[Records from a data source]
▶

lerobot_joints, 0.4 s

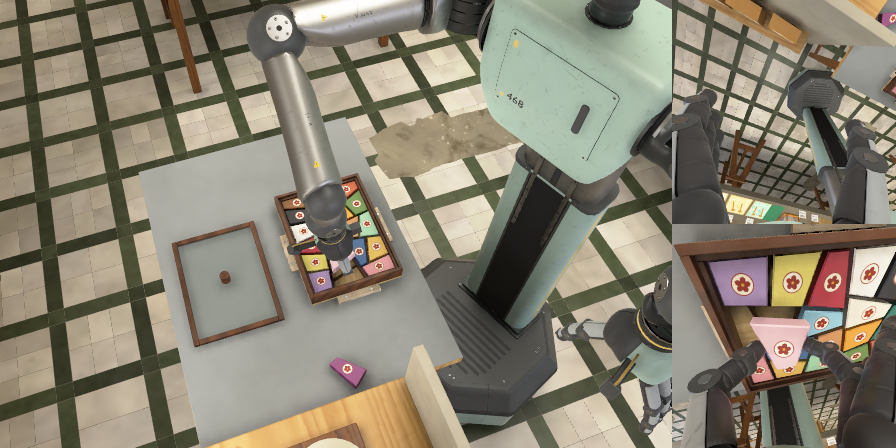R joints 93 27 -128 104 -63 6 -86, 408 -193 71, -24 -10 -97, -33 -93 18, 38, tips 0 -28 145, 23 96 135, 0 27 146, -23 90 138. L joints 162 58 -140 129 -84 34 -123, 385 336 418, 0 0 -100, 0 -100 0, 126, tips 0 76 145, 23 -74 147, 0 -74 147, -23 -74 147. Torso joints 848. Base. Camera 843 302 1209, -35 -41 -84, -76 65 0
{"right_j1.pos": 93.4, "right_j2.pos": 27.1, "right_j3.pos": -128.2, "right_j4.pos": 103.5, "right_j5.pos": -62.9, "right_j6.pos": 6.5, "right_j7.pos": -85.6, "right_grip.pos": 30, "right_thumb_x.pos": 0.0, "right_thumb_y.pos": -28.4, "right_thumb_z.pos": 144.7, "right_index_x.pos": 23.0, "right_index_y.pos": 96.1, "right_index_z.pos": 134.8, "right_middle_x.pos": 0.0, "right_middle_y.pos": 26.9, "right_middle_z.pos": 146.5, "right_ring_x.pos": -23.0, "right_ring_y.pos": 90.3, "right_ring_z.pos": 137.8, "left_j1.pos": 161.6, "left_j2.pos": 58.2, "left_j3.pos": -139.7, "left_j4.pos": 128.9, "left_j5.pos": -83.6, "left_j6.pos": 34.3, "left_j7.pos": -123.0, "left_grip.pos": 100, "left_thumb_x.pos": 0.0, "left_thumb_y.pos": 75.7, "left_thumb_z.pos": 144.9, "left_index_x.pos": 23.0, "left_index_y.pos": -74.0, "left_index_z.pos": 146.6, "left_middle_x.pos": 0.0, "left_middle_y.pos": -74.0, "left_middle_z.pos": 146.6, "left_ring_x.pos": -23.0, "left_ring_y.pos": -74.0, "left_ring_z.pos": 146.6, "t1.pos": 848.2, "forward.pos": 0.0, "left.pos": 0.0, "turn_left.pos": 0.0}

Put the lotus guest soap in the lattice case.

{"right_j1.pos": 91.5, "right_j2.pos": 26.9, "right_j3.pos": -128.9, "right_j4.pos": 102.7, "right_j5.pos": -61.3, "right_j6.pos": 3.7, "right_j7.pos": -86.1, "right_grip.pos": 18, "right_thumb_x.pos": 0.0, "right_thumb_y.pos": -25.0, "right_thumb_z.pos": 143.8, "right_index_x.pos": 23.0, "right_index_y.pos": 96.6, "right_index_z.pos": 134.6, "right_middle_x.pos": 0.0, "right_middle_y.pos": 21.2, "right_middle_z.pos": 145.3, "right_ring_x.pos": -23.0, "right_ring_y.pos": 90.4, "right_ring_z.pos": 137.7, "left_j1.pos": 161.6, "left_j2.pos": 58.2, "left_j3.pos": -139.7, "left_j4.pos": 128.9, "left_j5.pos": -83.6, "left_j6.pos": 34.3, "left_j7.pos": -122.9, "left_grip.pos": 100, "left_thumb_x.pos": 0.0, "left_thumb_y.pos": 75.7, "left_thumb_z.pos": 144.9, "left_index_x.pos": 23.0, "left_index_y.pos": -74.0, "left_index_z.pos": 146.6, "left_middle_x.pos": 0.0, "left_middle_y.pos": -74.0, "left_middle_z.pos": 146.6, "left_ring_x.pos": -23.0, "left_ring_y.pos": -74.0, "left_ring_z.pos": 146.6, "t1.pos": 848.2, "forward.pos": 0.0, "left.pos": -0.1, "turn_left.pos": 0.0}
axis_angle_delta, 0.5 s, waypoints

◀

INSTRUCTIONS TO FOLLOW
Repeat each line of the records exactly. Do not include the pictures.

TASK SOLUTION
lerobot_joints, 0.4 s

R joints 93 27 -128 104 -63 6 -86, 408 -193 71, -24 -10 -97, -33 -93 18, 38, tips 0 -28 145, 23 96 135, 0 27 146, -23 90 138. L joints 162 58 -140 129 -84 34 -123, 385 336 418, 0 0 -100, 0 -100 0, 126, tips 0 76 145, 23 -74 147, 0 -74 147, -23 -74 147. Torso joints 848. Base. Camera 843 302 1209, -35 -41 -84, -76 65 0
{"right_j1.pos": 93.4, "right_j2.pos": 27.1, "right_j3.pos": -128.2, "right_j4.pos": 103.5, "right_j5.pos": -62.9, "right_j6.pos": 6.5, "right_j7.pos": -85.6, "right_grip.pos": 30, "right_thumb_x.pos": 0.0, "right_thumb_y.pos": -28.4, "right_thumb_z.pos": 144.7, "right_index_x.pos": 23.0, "right_index_y.pos": 96.1, "right_index_z.pos": 134.8, "right_middle_x.pos": 0.0, "right_middle_y.pos": 26.9, "right_middle_z.pos": 146.5, "right_ring_x.pos": -23.0, "right_ring_y.pos": 90.3, "right_ring_z.pos": 137.8, "left_j1.pos": 161.6, "left_j2.pos": 58.2, "left_j3.pos": -139.7, "left_j4.pos": 128.9, "left_j5.pos": -83.6, "left_j6.pos": 34.3, "left_j7.pos": -123.0, "left_grip.pos": 100, "left_thumb_x.pos": 0.0, "left_thumb_y.pos": 75.7, "left_thumb_z.pos": 144.9, "left_index_x.pos": 23.0, "left_index_y.pos": -74.0, "left_index_z.pos": 146.6, "left_middle_x.pos": 0.0, "left_middle_y.pos": -74.0, "left_middle_z.pos": 146.6, "left_ring_x.pos": -23.0, "left_ring_y.pos": -74.0, "left_ring_z.pos": 146.6, "t1.pos": 848.2, "forward.pos": 0.0, "left.pos": 0.0, "turn_left.pos": 0.0}

Put the lotus guest soap in the lattice case.

{"right_j1.pos": 91.5, "right_j2.pos": 26.9, "right_j3.pos": -128.9, "right_j4.pos": 102.7, "right_j5.pos": -61.3, "right_j6.pos": 3.7, "right_j7.pos": -86.1, "right_grip.pos": 18, "right_thumb_x.pos": 0.0, "right_thumb_y.pos": -25.0, "right_thumb_z.pos": 143.8, "right_index_x.pos": 23.0, "right_index_y.pos": 96.6, "right_index_z.pos": 134.6, "right_middle_x.pos": 0.0, "right_middle_y.pos": 21.2, "right_middle_z.pos": 145.3, "right_ring_x.pos": -23.0, "right_ring_y.pos": 90.4, "right_ring_z.pos": 137.7, "left_j1.pos": 161.6, "left_j2.pos": 58.2, "left_j3.pos": -139.7, "left_j4.pos": 128.9, "left_j5.pos": -83.6, "left_j6.pos": 34.3, "left_j7.pos": -122.9, "left_grip.pos": 100, "left_thumb_x.pos": 0.0, "left_thumb_y.pos": 75.7, "left_thumb_z.pos": 144.9, "left_index_x.pos": 23.0, "left_index_y.pos": -74.0, "left_index_z.pos": 146.6, "left_middle_x.pos": 0.0, "left_middle_y.pos": -74.0, "left_middle_z.pos": 146.6, "left_ring_x.pos": -23.0, "left_ring_y.pos": -74.0, "left_ring_z.pos": 146.6, "t1.pos": 848.2, "forward.pos": 0.0, "left.pos": -0.1, "turn_left.pos": 0.0}
axis_angle_delta, 0.5 s, waypoints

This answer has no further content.